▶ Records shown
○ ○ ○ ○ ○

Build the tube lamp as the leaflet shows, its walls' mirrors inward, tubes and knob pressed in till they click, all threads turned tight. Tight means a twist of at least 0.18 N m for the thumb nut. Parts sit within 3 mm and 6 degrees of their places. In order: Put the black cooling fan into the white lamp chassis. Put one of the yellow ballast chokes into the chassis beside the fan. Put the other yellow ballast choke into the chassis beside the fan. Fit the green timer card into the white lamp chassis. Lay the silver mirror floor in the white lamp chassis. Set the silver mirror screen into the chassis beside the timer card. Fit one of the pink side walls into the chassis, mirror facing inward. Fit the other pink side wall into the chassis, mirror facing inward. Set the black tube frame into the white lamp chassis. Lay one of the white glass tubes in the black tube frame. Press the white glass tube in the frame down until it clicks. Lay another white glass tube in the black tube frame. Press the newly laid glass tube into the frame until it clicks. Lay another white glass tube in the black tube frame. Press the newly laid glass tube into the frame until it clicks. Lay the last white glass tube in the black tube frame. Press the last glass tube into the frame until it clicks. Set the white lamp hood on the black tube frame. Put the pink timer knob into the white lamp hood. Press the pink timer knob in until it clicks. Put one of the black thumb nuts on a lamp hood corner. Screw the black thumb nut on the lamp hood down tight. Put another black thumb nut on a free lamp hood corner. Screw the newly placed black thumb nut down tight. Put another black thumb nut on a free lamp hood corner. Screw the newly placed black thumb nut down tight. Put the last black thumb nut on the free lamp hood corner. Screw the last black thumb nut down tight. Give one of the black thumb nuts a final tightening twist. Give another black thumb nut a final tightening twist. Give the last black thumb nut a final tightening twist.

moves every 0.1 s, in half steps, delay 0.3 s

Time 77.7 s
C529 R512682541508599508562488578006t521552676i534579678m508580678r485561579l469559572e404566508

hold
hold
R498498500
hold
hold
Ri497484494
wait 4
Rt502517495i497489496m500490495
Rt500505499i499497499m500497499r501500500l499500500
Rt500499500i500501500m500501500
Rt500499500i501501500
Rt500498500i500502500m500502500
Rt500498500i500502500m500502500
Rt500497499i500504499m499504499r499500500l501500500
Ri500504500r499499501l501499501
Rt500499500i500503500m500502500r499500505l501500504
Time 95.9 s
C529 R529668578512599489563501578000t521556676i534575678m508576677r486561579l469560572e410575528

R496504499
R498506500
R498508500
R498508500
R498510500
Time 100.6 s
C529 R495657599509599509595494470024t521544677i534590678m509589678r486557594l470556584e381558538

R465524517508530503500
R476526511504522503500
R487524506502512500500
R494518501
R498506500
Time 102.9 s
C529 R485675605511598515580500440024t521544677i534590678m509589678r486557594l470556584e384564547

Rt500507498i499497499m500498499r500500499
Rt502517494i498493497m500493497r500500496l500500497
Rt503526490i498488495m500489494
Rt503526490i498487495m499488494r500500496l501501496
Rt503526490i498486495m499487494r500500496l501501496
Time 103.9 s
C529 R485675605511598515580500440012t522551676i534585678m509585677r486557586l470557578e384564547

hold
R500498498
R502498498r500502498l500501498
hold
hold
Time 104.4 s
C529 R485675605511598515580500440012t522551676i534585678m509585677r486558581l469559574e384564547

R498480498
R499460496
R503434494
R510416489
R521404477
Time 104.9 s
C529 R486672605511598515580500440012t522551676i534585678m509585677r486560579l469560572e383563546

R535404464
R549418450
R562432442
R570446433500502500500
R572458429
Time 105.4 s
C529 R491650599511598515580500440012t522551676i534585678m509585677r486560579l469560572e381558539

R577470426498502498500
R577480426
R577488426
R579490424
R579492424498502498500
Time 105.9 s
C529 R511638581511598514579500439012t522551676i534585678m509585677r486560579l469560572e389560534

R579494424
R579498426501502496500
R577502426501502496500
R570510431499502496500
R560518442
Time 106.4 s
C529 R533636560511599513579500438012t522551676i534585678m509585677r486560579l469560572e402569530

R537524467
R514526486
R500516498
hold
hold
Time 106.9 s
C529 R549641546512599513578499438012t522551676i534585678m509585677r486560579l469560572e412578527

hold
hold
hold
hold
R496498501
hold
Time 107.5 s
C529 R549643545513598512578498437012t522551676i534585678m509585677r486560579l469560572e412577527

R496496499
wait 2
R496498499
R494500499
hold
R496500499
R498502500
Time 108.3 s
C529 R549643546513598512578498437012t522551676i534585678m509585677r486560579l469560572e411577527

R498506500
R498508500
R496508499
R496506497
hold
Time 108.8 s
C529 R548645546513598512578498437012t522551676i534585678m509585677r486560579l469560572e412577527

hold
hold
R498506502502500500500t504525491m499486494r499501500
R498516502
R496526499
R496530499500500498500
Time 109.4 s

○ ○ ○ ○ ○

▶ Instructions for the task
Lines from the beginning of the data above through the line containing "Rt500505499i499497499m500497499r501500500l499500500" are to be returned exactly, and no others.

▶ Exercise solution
Build the tube lamp as the leaflet shows, its walls' mirrors inward, tubes and knob pressed in till they click, all threads turned tight. Tight means a twist of at least 0.18 N m for the thumb nut. Parts sit within 3 mm and 6 degrees of their places. In order: Put the black cooling fan into the white lamp chassis. Put one of the yellow ballast chokes into the chassis beside the fan. Put the other yellow ballast choke into the chassis beside the fan. Fit the green timer card into the white lamp chassis. Lay the silver mirror floor in the white lamp chassis. Set the silver mirror screen into the chassis beside the timer card. Fit one of the pink side walls into the chassis, mirror facing inward. Fit the other pink side wall into the chassis, mirror facing inward. Set the black tube frame into the white lamp chassis. Lay one of the white glass tubes in the black tube frame. Press the white glass tube in the frame down until it clicks. Lay another white glass tube in the black tube frame. Press the newly laid glass tube into the frame until it clicks. Lay another white glass tube in the black tube frame. Press the newly laid glass tube into the frame until it clicks. Lay the last white glass tube in the black tube frame. Press the last glass tube into the frame until it clicks. Set the white lamp hood on the black tube frame. Put the pink timer knob into the white lamp hood. Press the pink timer knob in until it clicks. Put one of the black thumb nuts on a lamp hood corner. Screw the black thumb nut on the lamp hood down tight. Put another black thumb nut on a free lamp hood corner. Screw the newly placed black thumb nut down tight. Put another black thumb nut on a free lamp hood corner. Screw the newly placed black thumb nut down tight. Put the last black thumb nut on the free lamp hood corner. Screw the last black thumb nut down tight. Give one of the black thumb nuts a final tightening twist. Give another black thumb nut a final tightening twist. Give the last black thumb nut a final tightening twist.

moves every 0.1 s, in half steps, delay 0.3 s

Time 77.7 s
C529 R512682541508599508562488578006t521552676i534579678m508580678r485561579l469559572e404566508

hold
hold
R498498500
hold
hold
Ri497484494
wait 4
Rt502517495i497489496m500490495
Rt500505499i499497499m500497499r501500500l499500500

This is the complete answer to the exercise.